7

I'm attempting to learn Racket, and in the process am attempting to rewrite a Python filter. I have the following pair of functions in my code:

def dlv(text):
    """
    Returns True if the given text corresponds to the output of DLV
    and False otherwise.
    """
    return text.startswith("DLV") or \
           text.startswith("{") or \
           text.startswith("Best model")

def answer_sets(text):
    """
    Returns a list comprised of all of the answer sets in the given text.
    """
    if dlv(text):
        # In the case where we are processing the output of DLV, each
        # answer set is a comma-delimited sequence of literals enclosed
        # in {}
        regex = re.compile(r'\{(.*?)\}', re.MULTILINE)
    else:
        # Otherwise we assume that the answer sets were generated by
        # one of the Potassco solvers. In this case, each answer set
        # is presented as a comma-delimited sequence of literals,
        # terminated by a period, and prefixed by a string of the form
        # "Answer: #" where "#" denotes the number of the answer set.
        regex = re.compile(r'Answer: \d+\n(.*)', re.MULTILINE)
    return regex.findall(text)

From what I can tell the implementation of the first function in Racket would be something along the following lines:

(define (dlv-input? text)
    (regexp-match? #rx"^DLV|^{|^Best model" text))

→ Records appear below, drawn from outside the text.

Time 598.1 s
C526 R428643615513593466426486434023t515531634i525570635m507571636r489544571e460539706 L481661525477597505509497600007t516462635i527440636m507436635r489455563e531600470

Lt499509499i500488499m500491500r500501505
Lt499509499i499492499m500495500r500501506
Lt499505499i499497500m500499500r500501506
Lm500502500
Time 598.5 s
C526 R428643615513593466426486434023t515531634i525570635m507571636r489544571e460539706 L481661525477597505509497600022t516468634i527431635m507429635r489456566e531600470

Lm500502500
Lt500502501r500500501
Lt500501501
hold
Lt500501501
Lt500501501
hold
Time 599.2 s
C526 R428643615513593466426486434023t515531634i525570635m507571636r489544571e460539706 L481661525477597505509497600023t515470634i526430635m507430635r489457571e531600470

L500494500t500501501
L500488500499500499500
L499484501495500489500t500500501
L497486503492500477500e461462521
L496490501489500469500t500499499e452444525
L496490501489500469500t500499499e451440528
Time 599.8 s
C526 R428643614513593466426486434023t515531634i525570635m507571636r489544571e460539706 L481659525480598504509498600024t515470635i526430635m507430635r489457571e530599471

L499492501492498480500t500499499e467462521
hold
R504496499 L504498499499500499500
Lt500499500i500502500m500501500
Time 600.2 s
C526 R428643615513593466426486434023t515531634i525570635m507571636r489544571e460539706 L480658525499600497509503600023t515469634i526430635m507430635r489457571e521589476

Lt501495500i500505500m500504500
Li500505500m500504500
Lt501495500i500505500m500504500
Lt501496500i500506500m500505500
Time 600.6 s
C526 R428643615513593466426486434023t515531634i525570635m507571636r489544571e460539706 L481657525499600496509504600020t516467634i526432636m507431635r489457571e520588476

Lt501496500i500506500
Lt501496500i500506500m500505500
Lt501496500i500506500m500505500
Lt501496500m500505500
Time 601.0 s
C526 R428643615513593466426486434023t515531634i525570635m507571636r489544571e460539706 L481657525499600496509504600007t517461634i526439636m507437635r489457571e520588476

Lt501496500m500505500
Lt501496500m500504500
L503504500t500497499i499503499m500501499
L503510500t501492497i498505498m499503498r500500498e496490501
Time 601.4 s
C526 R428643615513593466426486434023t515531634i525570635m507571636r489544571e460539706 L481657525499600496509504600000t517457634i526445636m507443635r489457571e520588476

Which appears to work correctly. Working on the implementation of the second function, I currently have come up with the following (to start with):

(define (answer-sets text)
    (cond
        [(dlv-input? text) (regexp-match* #rx"{(.*?)}" text)]))

This is not correct, as regexp-match* gives a list of the strings which match the regular expression, including the curly braces. Does anyone know of how to get the same behavior as in the Python implementation? Also, any suggestions on how to make the regular expressions "better" would be much appreciated.

C. K. Young
  • 219,335
  • 46
  • 382
  • 435
ggelfond
  • 321
  • 1
  • 2
  • 5
  • 1
    May we ask the cause for migration? – Jon Clements Nov 28 '12 at 18:09
  • 1
    I wrote the original filter to learn Python, and am taking a similar approach to learning Racket. So it's just a personal "because I'd like to" reason. – ggelfond Nov 28 '12 at 18:17
  • 2
    Just to note: in order to match behavior precisely, the Python version would have needed to lift up the compiled regular expression values. Python may cache the result of `re.compile` for simple inputs, but you may not want to depend on this behavior for performance-critical code. – dyoo Nov 29 '12 at 00:04

1 Answers1

8

You are very close. You simply need to add #:match-select cadr to your regexp-match call:

(regexp-match* #rx"{(.*?)}" text #:match-select cadr)

By default, #:match-select has value of car, which returns the whole matched string. cadr selects the first group, caddr selects the second group, etc. See the regexp-match* documentation for more details.

C. K. Young
  • 219,335
  • 46
  • 382
  • 435